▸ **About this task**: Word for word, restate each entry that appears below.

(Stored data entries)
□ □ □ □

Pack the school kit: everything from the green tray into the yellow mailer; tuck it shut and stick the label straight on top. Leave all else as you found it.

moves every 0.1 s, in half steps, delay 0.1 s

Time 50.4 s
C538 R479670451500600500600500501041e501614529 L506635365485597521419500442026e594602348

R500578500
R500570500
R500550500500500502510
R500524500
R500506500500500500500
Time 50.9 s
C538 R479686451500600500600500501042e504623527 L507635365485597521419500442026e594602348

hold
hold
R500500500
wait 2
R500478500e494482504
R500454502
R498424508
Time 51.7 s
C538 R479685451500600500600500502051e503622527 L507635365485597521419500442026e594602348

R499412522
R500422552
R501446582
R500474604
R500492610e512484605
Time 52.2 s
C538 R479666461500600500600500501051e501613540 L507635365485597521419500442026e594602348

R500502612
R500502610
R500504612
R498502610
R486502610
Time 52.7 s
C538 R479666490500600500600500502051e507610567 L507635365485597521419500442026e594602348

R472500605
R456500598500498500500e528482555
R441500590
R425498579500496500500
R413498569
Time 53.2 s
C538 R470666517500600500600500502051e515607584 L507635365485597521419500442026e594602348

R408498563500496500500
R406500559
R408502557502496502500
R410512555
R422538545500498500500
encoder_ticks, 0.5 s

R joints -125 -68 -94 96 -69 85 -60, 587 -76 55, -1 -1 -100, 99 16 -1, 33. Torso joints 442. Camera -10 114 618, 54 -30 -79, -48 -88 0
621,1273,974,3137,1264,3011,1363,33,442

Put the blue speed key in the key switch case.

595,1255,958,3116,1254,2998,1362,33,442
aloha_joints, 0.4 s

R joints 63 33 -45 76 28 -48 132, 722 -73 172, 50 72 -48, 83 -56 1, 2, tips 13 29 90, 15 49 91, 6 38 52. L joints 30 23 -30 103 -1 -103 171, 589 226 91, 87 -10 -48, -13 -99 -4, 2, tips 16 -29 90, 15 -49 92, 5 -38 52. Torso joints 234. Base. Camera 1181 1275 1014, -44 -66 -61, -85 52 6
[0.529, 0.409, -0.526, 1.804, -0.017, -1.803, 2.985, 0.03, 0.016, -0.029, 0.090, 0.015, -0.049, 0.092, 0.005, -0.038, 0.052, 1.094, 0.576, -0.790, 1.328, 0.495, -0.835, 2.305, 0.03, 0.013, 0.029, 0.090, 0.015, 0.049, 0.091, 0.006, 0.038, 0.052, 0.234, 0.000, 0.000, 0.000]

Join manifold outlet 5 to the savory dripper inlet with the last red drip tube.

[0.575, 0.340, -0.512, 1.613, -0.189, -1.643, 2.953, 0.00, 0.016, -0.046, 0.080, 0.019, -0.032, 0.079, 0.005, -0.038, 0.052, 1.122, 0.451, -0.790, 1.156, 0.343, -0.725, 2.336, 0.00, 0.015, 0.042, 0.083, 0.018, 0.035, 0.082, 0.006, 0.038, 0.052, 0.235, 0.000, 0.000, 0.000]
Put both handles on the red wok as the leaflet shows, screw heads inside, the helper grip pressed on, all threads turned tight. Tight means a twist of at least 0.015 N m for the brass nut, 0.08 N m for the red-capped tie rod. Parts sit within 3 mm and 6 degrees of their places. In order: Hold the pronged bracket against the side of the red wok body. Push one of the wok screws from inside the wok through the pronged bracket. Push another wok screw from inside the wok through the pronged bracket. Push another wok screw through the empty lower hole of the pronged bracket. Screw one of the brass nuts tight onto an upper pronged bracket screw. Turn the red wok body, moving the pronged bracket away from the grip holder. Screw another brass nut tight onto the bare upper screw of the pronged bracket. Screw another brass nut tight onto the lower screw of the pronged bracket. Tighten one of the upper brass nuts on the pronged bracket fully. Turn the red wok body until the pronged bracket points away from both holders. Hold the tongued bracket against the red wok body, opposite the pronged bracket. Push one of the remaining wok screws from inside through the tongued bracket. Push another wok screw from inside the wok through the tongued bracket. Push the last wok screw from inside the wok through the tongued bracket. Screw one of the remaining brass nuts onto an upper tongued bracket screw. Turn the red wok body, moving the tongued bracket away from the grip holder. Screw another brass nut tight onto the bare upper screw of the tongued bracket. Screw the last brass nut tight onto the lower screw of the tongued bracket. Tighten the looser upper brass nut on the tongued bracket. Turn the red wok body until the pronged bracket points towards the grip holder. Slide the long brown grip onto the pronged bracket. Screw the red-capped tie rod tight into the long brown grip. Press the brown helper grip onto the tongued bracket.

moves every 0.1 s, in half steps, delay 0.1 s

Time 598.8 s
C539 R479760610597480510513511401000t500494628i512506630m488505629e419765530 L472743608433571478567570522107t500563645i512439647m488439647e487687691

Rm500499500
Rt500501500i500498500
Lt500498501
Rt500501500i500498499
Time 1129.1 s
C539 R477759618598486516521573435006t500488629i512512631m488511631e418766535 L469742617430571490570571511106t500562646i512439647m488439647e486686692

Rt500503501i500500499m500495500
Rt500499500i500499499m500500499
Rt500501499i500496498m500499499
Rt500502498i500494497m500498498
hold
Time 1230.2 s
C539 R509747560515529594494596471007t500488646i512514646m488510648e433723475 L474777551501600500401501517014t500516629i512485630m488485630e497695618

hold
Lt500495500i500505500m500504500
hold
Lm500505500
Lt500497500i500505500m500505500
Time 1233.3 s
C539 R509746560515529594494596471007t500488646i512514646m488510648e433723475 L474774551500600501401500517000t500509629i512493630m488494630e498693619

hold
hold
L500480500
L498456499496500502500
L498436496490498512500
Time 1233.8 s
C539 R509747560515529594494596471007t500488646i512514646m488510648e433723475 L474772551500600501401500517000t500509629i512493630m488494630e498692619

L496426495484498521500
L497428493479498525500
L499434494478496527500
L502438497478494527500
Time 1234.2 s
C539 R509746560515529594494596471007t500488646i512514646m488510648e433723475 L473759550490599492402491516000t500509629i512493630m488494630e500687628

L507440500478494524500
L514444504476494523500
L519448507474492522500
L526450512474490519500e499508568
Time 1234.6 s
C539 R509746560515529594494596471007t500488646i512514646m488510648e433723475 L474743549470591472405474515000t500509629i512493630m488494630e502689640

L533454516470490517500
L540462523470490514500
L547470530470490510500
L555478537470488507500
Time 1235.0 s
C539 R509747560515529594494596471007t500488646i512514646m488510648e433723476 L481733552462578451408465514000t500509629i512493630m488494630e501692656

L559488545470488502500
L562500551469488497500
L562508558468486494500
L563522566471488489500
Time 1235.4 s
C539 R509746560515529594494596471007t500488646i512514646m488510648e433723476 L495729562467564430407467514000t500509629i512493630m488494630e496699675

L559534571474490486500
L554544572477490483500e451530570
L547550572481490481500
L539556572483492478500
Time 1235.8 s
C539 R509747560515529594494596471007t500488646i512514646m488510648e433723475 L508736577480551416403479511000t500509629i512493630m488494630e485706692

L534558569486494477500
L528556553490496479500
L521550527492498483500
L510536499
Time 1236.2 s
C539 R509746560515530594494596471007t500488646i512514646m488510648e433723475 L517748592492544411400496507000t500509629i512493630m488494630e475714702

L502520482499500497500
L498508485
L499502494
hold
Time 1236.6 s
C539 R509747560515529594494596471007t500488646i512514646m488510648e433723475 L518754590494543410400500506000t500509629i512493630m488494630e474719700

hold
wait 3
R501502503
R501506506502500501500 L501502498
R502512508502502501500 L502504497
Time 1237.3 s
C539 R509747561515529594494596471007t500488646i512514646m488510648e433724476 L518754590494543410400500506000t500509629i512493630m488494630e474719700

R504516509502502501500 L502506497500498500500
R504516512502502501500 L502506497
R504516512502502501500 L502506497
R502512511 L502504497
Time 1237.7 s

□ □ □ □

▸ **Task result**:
Pack the school kit: everything from the green tray into the yellow mailer; tuck it shut and stick the label straight on top. Leave all else as you found it.

moves every 0.1 s, in half steps, delay 0.1 s

Time 50.4 s
C538 R479670451500600500600500501041e501614529 L506635365485597521419500442026e594602348

R500578500
R500570500
R500550500500500502510
R500524500
R500506500500500500500
Time 50.9 s
C538 R479686451500600500600500501042e504623527 L507635365485597521419500442026e594602348

hold
hold
R500500500
wait 2
R500478500e494482504
R500454502
R498424508
Time 51.7 s
C538 R479685451500600500600500502051e503622527 L507635365485597521419500442026e594602348

R499412522
R500422552
R501446582
R500474604
R500492610e512484605
Time 52.2 s
C538 R479666461500600500600500501051e501613540 L507635365485597521419500442026e594602348

R500502612
R500502610
R500504612
R498502610
R486502610
Time 52.7 s
C538 R479666490500600500600500502051e507610567 L507635365485597521419500442026e594602348

R472500605
R456500598500498500500e528482555
R441500590
R425498579500496500500
R413498569
Time 53.2 s
C538 R470666517500600500600500502051e515607584 L507635365485597521419500442026e594602348

R408498563500496500500
R406500559
R408502557502496502500
R410512555
R422538545500498500500
encoder_ticks, 0.5 s

R joints -125 -68 -94 96 -69 85 -60, 587 -76 55, -1 -1 -100, 99 16 -1, 33. Torso joints 442. Camera -10 114 618, 54 -30 -79, -48 -88 0
621,1273,974,3137,1264,3011,1363,33,442

Put the blue speed key in the key switch case.

595,1255,958,3116,1254,2998,1362,33,442
aloha_joints, 0.4 s

R joints 63 33 -45 76 28 -48 132, 722 -73 172, 50 72 -48, 83 -56 1, 2, tips 13 29 90, 15 49 91, 6 38 52. L joints 30 23 -30 103 -1 -103 171, 589 226 91, 87 -10 -48, -13 -99 -4, 2, tips 16 -29 90, 15 -49 92, 5 -38 52. Torso joints 234. Base. Camera 1181 1275 1014, -44 -66 -61, -85 52 6
[0.529, 0.409, -0.526, 1.804, -0.017, -1.803, 2.985, 0.03, 0.016, -0.029, 0.090, 0.015, -0.049, 0.092, 0.005, -0.038, 0.052, 1.094, 0.576, -0.790, 1.328, 0.495, -0.835, 2.305, 0.03, 0.013, 0.029, 0.090, 0.015, 0.049, 0.091, 0.006, 0.038, 0.052, 0.234, 0.000, 0.000, 0.000]

Join manifold outlet 5 to the savory dripper inlet with the last red drip tube.

[0.575, 0.340, -0.512, 1.613, -0.189, -1.643, 2.953, 0.00, 0.016, -0.046, 0.080, 0.019, -0.032, 0.079, 0.005, -0.038, 0.052, 1.122, 0.451, -0.790, 1.156, 0.343, -0.725, 2.336, 0.00, 0.015, 0.042, 0.083, 0.018, 0.035, 0.082, 0.006, 0.038, 0.052, 0.235, 0.000, 0.000, 0.000]
Put both handles on the red wok as the leaflet shows, screw heads inside, the helper grip pressed on, all threads turned tight. Tight means a twist of at least 0.015 N m for the brass nut, 0.08 N m for the red-capped tie rod. Parts sit within 3 mm and 6 degrees of their places. In order: Hold the pronged bracket against the side of the red wok body. Push one of the wok screws from inside the wok through the pronged bracket. Push another wok screw from inside the wok through the pronged bracket. Push another wok screw through the empty lower hole of the pronged bracket. Screw one of the brass nuts tight onto an upper pronged bracket screw. Turn the red wok body, moving the pronged bracket away from the grip holder. Screw another brass nut tight onto the bare upper screw of the pronged bracket. Screw another brass nut tight onto the lower screw of the pronged bracket. Tighten one of the upper brass nuts on the pronged bracket fully. Turn the red wok body until the pronged bracket points away from both holders. Hold the tongued bracket against the red wok body, opposite the pronged bracket. Push one of the remaining wok screws from inside through the tongued bracket. Push another wok screw from inside the wok through the tongued bracket. Push the last wok screw from inside the wok through the tongued bracket. Screw one of the remaining brass nuts onto an upper tongued bracket screw. Turn the red wok body, moving the tongued bracket away from the grip holder. Screw another brass nut tight onto the bare upper screw of the tongued bracket. Screw the last brass nut tight onto the lower screw of the tongued bracket. Tighten the looser upper brass nut on the tongued bracket. Turn the red wok body until the pronged bracket points towards the grip holder. Slide the long brown grip onto the pronged bracket. Screw the red-capped tie rod tight into the long brown grip. Press the brown helper grip onto the tongued bracket.

moves every 0.1 s, in half steps, delay 0.1 s

Time 598.8 s
C539 R479760610597480510513511401000t500494628i512506630m488505629e419765530 L472743608433571478567570522107t500563645i512439647m488439647e487687691

Rm500499500
Rt500501500i500498500
Lt500498501
Rt500501500i500498499
Time 1129.1 s
C539 R477759618598486516521573435006t500488629i512512631m488511631e418766535 L469742617430571490570571511106t500562646i512439647m488439647e486686692

Rt500503501i500500499m500495500
Rt500499500i500499499m500500499
Rt500501499i500496498m500499499
Rt500502498i500494497m500498498
hold
Time 1230.2 s
C539 R509747560515529594494596471007t500488646i512514646m488510648e433723475 L474777551501600500401501517014t500516629i512485630m488485630e497695618

hold
Lt500495500i500505500m500504500
hold
Lm500505500
Lt500497500i500505500m500505500
Time 1233.3 s
C539 R509746560515529594494596471007t500488646i512514646m488510648e433723475 L474774551500600501401500517000t500509629i512493630m488494630e498693619

hold
hold
L500480500
L498456499496500502500
L498436496490498512500
Time 1233.8 s
C539 R509747560515529594494596471007t500488646i512514646m488510648e433723475 L474772551500600501401500517000t500509629i512493630m488494630e498692619

L496426495484498521500
L497428493479498525500
L499434494478496527500
L502438497478494527500
Time 1234.2 s
C539 R509746560515529594494596471007t500488646i512514646m488510648e433723475 L473759550490599492402491516000t500509629i512493630m488494630e500687628

L507440500478494524500
L514444504476494523500
L519448507474492522500
L526450512474490519500e499508568
Time 1234.6 s
C539 R509746560515529594494596471007t500488646i512514646m488510648e433723475 L474743549470591472405474515000t500509629i512493630m488494630e502689640

L533454516470490517500
L540462523470490514500
L547470530470490510500
L555478537470488507500
Time 1235.0 s
C539 R509747560515529594494596471007t500488646i512514646m488510648e433723476 L481733552462578451408465514000t500509629i512493630m488494630e501692656

L559488545470488502500
L562500551469488497500
L562508558468486494500
L563522566471488489500
Time 1235.4 s
C539 R509746560515529594494596471007t500488646i512514646m488510648e433723476 L495729562467564430407467514000t500509629i512493630m488494630e496699675

L559534571474490486500
L554544572477490483500e451530570
L547550572481490481500
L539556572483492478500
Time 1235.8 s
C539 R509747560515529594494596471007t500488646i512514646m488510648e433723475 L508736577480551416403479511000t500509629i512493630m488494630e485706692

L534558569486494477500
L528556553490496479500
L521550527492498483500
L510536499
Time 1236.2 s
C539 R509746560515530594494596471007t500488646i512514646m488510648e433723475 L517748592492544411400496507000t500509629i512493630m488494630e475714702

L502520482499500497500
L498508485
L499502494
hold
Time 1236.6 s
C539 R509747560515529594494596471007t500488646i512514646m488510648e433723475 L518754590494543410400500506000t500509629i512493630m488494630e474719700

hold
wait 3
R501502503
R501506506502500501500 L501502498
R502512508502502501500 L502504497
Time 1237.3 s
C539 R509747561515529594494596471007t500488646i512514646m488510648e433724476 L518754590494543410400500506000t500509629i512493630m488494630e474719700

R504516509502502501500 L502506497500498500500
R504516512502502501500 L502506497
R504516512502502501500 L502506497
R502512511 L502504497
Time 1237.7 s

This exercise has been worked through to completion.